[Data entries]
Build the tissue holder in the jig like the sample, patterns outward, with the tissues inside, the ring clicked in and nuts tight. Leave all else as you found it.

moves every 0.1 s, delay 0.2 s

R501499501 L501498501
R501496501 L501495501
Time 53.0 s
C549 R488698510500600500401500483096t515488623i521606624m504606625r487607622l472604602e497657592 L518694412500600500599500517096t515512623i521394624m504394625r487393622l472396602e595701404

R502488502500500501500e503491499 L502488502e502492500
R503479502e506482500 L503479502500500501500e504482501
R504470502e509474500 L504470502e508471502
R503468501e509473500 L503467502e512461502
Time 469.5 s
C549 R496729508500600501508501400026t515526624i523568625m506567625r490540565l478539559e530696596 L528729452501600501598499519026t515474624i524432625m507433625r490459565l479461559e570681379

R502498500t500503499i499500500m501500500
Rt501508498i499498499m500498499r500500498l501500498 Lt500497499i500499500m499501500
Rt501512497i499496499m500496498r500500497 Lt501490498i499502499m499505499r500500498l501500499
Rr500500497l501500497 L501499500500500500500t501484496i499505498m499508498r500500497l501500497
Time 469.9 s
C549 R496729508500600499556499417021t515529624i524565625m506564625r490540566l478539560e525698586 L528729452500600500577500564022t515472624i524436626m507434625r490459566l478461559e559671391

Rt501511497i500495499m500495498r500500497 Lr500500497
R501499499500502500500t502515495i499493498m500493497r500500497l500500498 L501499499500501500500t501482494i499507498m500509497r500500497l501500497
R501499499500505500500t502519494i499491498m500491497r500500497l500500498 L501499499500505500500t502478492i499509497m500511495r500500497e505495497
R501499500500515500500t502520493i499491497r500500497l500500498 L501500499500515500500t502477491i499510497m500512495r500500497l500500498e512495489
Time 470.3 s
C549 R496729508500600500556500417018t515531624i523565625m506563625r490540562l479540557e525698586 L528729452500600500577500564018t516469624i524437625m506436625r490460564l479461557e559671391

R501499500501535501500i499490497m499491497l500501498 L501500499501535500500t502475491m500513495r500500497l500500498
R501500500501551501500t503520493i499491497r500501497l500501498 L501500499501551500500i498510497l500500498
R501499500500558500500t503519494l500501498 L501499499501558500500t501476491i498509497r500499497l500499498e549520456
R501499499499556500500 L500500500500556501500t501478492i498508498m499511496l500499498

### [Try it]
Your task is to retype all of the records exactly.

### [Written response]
Build the tissue holder in the jig like the sample, patterns outward, with the tissues inside, the ring clicked in and nuts tight. Leave all else as you found it.

moves every 0.1 s, delay 0.2 s

R501499501 L501498501
R501496501 L501495501
Time 53.0 s
C549 R488698510500600500401500483096t515488623i521606624m504606625r487607622l472604602e497657592 L518694412500600500599500517096t515512623i521394624m504394625r487393622l472396602e595701404

R502488502500500501500e503491499 L502488502e502492500
R503479502e506482500 L503479502500500501500e504482501
R504470502e509474500 L504470502e508471502
R503468501e509473500 L503467502e512461502
Time 469.5 s
C549 R496729508500600501508501400026t515526624i523568625m506567625r490540565l478539559e530696596 L528729452501600501598499519026t515474624i524432625m507433625r490459565l479461559e570681379

R502498500t500503499i499500500m501500500
Rt501508498i499498499m500498499r500500498l501500498 Lt500497499i500499500m499501500
Rt501512497i499496499m500496498r500500497 Lt501490498i499502499m499505499r500500498l501500499
Rr500500497l501500497 L501499500500500500500t501484496i499505498m499508498r500500497l501500497
Time 469.9 s
C549 R496729508500600499556499417021t515529624i524565625m506564625r490540566l478539560e525698586 L528729452500600500577500564022t515472624i524436626m507434625r490459566l478461559e559671391

Rt501511497i500495499m500495498r500500497 Lr500500497
R501499499500502500500t502515495i499493498m500493497r500500497l500500498 L501499499500501500500t501482494i499507498m500509497r500500497l501500497
R501499499500505500500t502519494i499491498m500491497r500500497l500500498 L501499499500505500500t502478492i499509497m500511495r500500497e505495497
R501499500500515500500t502520493i499491497r500500497l500500498 L501500499500515500500t502477491i499510497m500512495r500500497l500500498e512495489
Time 470.3 s
C549 R496729508500600500556500417018t515531624i523565625m506563625r490540562l479540557e525698586 L528729452500600500577500564018t516469624i524437625m506436625r490460564l479461557e559671391

R501499500501535501500i499490497m499491497l500501498 L501500499501535500500t502475491m500513495r500500497l500500498
R501500500501551501500t503520493i499491497r500501497l500501498 L501500499501551500500i498510497l500500498
R501499500500558500500t503519494l500501498 L501499499501558500500t501476491i498509497r500499497l500499498e549520456
R501499499499556500500 L500500500500556501500t501478492i498508498m499511496l500499498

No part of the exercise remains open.